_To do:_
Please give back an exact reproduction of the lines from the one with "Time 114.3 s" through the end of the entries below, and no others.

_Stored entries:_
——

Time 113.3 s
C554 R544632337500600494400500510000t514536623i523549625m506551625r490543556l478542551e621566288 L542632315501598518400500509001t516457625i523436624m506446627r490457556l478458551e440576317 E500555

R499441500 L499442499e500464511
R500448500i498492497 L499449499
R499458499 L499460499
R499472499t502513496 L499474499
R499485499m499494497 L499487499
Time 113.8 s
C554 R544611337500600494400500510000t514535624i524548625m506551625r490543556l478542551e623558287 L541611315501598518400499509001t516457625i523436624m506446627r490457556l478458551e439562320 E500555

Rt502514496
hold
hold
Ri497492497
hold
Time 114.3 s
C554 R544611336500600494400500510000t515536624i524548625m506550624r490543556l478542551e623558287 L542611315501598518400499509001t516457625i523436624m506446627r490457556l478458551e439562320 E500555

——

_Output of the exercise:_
Time 114.3 s
C554 R544611336500600494400500510000t515536624i524548625m506550624r490543556l478542551e623558287 L542611315501598518400499509001t516457625i523436624m506446627r490457556l478458551e439562320 E500555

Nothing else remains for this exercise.